Of viewers surveyed in the ACMA report, 78% said that high definition was very or extremely important in their purchase. Only 16% said 3D capability was a key reason for their purchase.

So with manufacturers withdrawing from 3D TV, is 3D itself dead too?

Will 3D still exist?

3D has had a long and arguably more successful history in cinema. It’s been a go-to for the industry when faced with uncertainties with the introduction of other media, including television and the internet.

As shown in a chart, developed by Sony Professional Education and Knowledge (SPEAK), the first immense 3D film period was during the 1950s when television was being introduced to many countries around the world.

The most recent phase of 3D films dawned in 2009, a trend that some attribute solely to the release of James Cameron’s science-fiction film Avatar.

Despite the success of some 3D films, even Cameron has argued that Hollywood has overused 3D. It has been criticised as little more as a gimmick and a money-making exercise, as 3D tickets are more expensive than those for 2D screenings.

This period of 3D cinema is also beginning to slow as the percentage of films released is 3D declines.

Still, 3D appears to suit a cinema audience more than the home TV, so what could be the next add-on for TV at home?

Could VR and 360-video be the big thing?

The latest technology being discussed in media production is virtual reality (VR) and 360-video.

The highly regarded documentary-maker Sir David Attenborough created a virtual reality experience that was shown at the Australian Museum in Sydney last year, and at the National Museum of Australia this month in Canberra.

But an experience where everyone is wearing headsets is not the best use of a cinema space.

This is just one reason why VR could be an interesting space in which television broadcasters can experiment – perhaps using it as additional content rather than as competition.

The NBA has already trailed 360-video, including games and the recent documentary Follow my Lead.

In Australia, Fox Sports began to experiment last year with the release of Fox Vision.
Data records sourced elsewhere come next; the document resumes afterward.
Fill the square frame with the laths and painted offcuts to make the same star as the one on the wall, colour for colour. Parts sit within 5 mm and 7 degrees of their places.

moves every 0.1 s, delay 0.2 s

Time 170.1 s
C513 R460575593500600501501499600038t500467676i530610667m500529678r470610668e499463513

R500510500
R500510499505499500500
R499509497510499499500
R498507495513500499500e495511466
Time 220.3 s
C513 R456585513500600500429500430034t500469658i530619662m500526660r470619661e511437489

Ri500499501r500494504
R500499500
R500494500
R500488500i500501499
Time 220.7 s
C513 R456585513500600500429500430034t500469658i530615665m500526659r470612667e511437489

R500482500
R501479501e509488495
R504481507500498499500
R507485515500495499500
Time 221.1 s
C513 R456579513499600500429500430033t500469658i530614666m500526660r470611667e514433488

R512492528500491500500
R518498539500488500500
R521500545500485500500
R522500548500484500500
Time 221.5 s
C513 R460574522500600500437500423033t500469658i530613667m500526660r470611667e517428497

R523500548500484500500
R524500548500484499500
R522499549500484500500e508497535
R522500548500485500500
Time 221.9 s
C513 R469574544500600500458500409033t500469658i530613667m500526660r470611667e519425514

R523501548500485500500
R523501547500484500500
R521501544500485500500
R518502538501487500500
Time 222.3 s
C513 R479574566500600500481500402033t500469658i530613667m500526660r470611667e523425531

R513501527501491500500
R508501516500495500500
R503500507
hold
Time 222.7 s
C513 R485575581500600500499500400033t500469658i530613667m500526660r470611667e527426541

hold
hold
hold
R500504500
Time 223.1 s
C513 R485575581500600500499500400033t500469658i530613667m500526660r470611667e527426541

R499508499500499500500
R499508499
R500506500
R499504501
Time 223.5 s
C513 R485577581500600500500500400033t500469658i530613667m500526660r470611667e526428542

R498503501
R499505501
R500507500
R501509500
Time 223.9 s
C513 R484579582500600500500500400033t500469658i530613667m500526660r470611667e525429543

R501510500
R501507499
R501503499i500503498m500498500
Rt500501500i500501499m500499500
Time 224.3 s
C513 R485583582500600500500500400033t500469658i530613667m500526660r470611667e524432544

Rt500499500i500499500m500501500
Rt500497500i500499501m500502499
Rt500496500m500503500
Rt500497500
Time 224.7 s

The initial launch was focused on the peak race of the V8 Supercars season.

It allowed the viewer a range of “second screen experiences” via their smartphone, including 360 video hot laps. Fox Sports will expand to other sporting events during the year.

The Seven network also partnered with Samsung to provide VR and 360-video experiences from the Rio Olympics.

But broadcasters should look beyond sport when experimenting with VR and 360-video. It could be added to many other types of TV program in Australia.

A key benefit is that it does not require you to buy a new TV. Instead, you can use a smartphone, which 84% of Australians already have.

It would further engage with the audience rather than completely take them away from the television screen. Reality programs particularly come to mind, a key battle ground for commercial broadcasters in Australia.

For example, Ten could allow its audience 360 access to the I’m a Celebrity Get Me Out of Here jungle. Sit in the lounge room with Wayne and Tom on GoggleBox, or be in the centre of the trials for Survivor.

Maybe Seven could allow a 360 view of the My Kitchen Rules table or Nine could allow the audience to be one of the guests at a Married at First Sight wedding.

So during a year where the battle for ratings is focused upon a sports and reality program lineup, 360 video maybe a go-to for Australian broadcasters.